Statescope Tutorial
In this tutorial, we will walk through setting up and running the Statescope package in Python for bulk data analysis. We will cover installation, environment setup, data import, deconvolution, refinement, and cell state discovery.
1. Installation
Please follow the [installation steps for Python](docid - installation) and create or activate your conda environment:
conda create -n statescope_env python=3.8
conda activate statescope_env
Make sure you have the necessary dependencies installed before proceeding.
2. Importing Dependencies
Below is an example of how you might structure your imports within a Python script or Jupyter notebook. Adjust paths and filenames as needed.
import Statescope
from Statescope import Initialize_Statescope
import pandas as pd
import pickle
3. Loading Your Bulk Data
For this tutorial, we’ll demonstrate using test data from a GitHub repository. Replace the URL below with your own bulk data source as needed.
# Example test dataset (subset of transcriptome data)
Bulk = pd.read_csv(
'https://github.com/tgac-vumc/OncoBLADE/raw/refs/heads/main/data/Transcriptome_matrix_subset.txt',
sep='\t',
index_col='symbol'
)
4. Initializing Statescope
Choose an appropriate tumor or tissue type. Currently supported options include:
NSCLC
PDAC
PBMC
Statescope_model = Initialize_Statescope(Bulk, TumorType='NSCLC')
5. Deconvolution
Deconvolution is used to estimate cell-type-specific expression from bulk data.
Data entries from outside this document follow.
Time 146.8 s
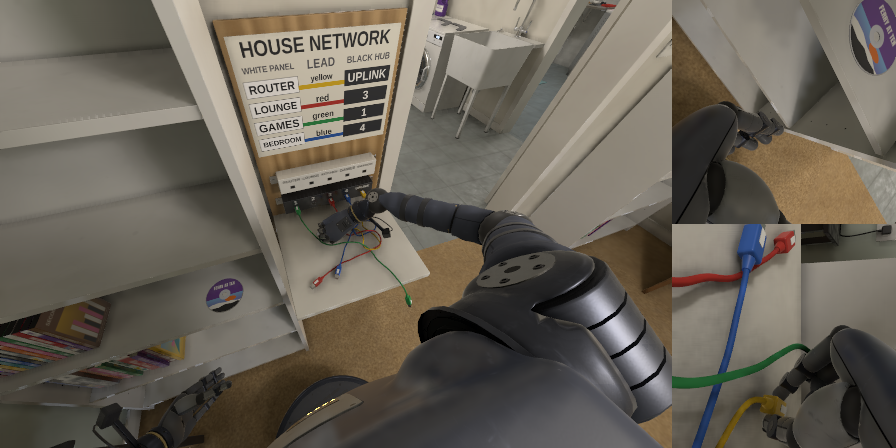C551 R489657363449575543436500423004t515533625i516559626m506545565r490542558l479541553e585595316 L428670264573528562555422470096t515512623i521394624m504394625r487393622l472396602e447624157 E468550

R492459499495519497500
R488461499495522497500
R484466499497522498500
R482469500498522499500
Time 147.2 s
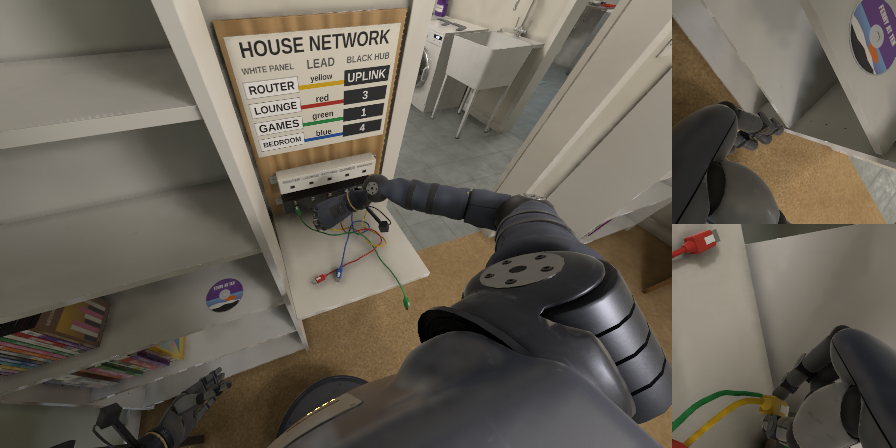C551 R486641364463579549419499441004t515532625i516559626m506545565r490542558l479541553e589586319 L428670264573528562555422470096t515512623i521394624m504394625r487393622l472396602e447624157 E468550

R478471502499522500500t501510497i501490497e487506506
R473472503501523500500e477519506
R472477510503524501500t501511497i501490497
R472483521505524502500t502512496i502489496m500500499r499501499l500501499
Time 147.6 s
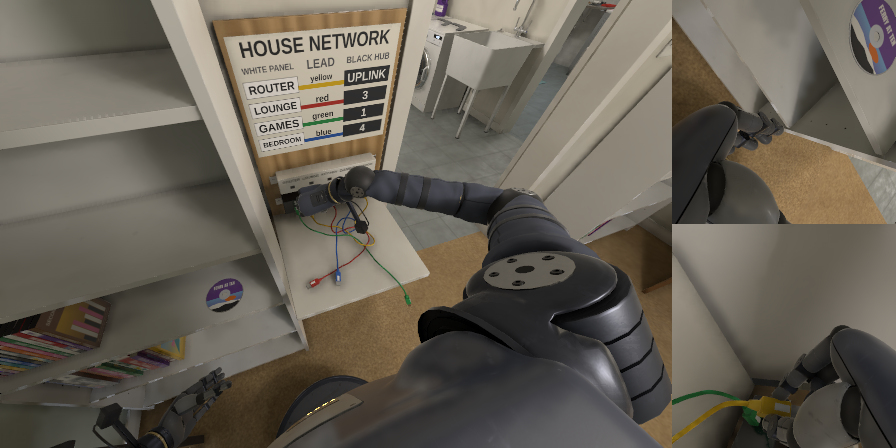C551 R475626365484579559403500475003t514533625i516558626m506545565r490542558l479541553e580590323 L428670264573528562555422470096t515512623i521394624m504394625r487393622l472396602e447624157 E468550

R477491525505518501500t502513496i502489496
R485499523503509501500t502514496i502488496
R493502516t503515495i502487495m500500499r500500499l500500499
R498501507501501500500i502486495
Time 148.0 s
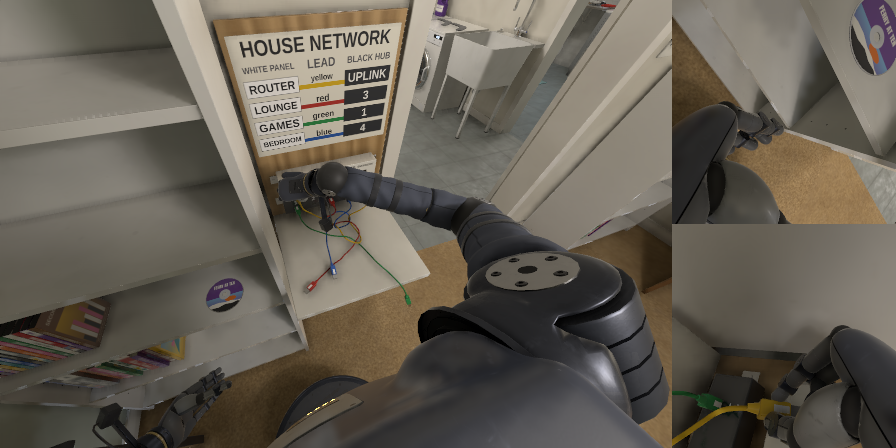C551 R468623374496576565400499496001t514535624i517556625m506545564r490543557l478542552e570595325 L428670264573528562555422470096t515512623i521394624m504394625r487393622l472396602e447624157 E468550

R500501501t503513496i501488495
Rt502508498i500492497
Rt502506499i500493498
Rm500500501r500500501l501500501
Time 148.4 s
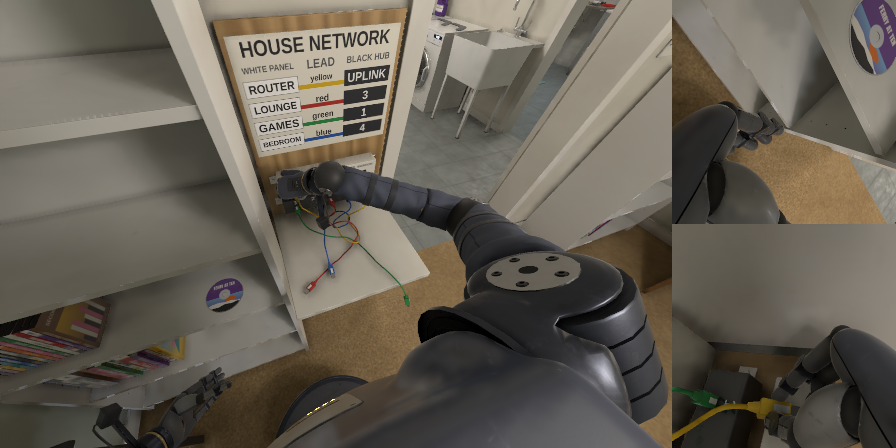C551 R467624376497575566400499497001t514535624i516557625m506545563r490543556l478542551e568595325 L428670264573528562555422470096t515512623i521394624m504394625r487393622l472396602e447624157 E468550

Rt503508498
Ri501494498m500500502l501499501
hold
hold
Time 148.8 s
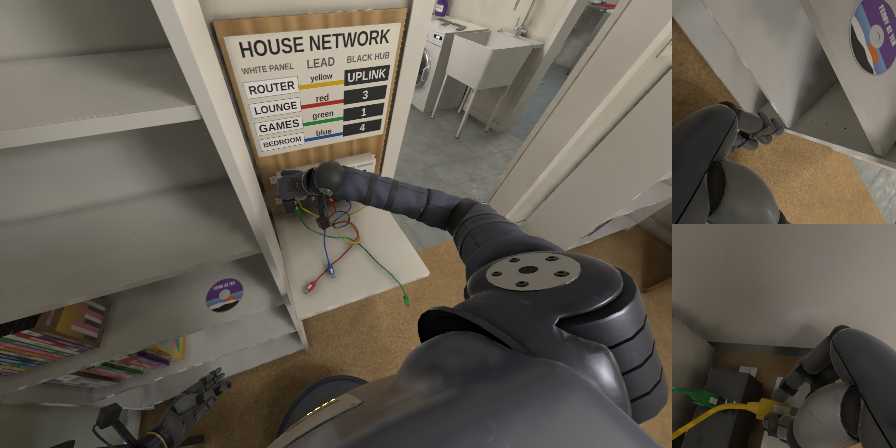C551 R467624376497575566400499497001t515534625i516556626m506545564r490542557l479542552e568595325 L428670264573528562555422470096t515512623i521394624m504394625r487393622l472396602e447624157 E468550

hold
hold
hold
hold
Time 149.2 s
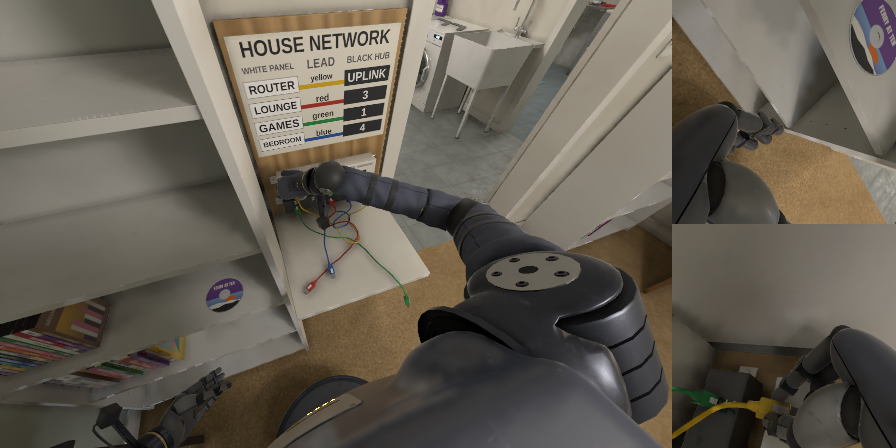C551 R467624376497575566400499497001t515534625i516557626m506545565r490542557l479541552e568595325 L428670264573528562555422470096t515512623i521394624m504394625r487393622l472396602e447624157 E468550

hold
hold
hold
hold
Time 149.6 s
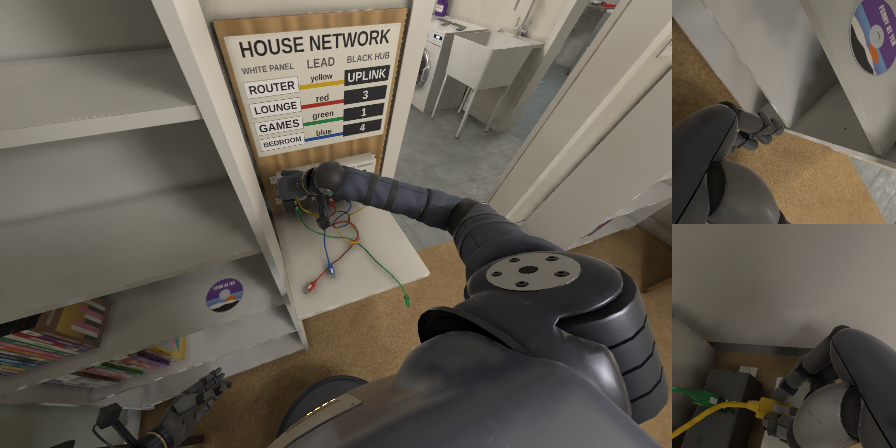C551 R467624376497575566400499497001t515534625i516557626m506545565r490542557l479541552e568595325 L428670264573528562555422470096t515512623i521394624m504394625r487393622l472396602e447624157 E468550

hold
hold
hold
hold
Statescope_model.Deconvolution()
After deconvolution, you can extract the fractions of each gene across different cell types using:
fractions = Statescope_model.Fractions # shape: [N_genes x N_cell_types]
print(fractions.head())
6. Refinement
Refinement is performed to improve the estimation of cell-type-specific gene expression profiles.
Statescope_model.Refinement()
# You can run the refinement multiple times if desired
Statescope_model.Refinement()
The refined gene expression profiles for each cell type can be accessed:
gene_expression_profiles = Statescope_model.GEX # shape: [N_cell_types x N_genes]
print(gene_expression_profiles.head())
7. Cell State Discovery
To discover potential sub-states or subpopulations within each cell type, run:
Statescope_model.StateDiscovery()
After running state discovery, you can extract information about the discovered sub-states (loadings, etc.) from the model. The specific attributes and methods will depend on how Statescope organizes its results. For example:
loadings = Statescope_model.Loadings # Or relevant attribute
print(loadings)
(Make sure to check the Statescope documentation for more details on these attributes.)
8. Visualization
8.1 Visualizing Fractions
To quickly visualize the fraction matrix, you can use a heatmap function provided by Statescope:
from Statescope import Heatmap_Fractions
Heatmap_Fractions(Statescope_model)
This generates a heatmap of the cell-type fractions or scores across genes (or samples, depending on how your data is organized).
9. Summary
By following these steps, you will:
- Install and set up your environment.
- Load your bulk data (or use the provided test dataset).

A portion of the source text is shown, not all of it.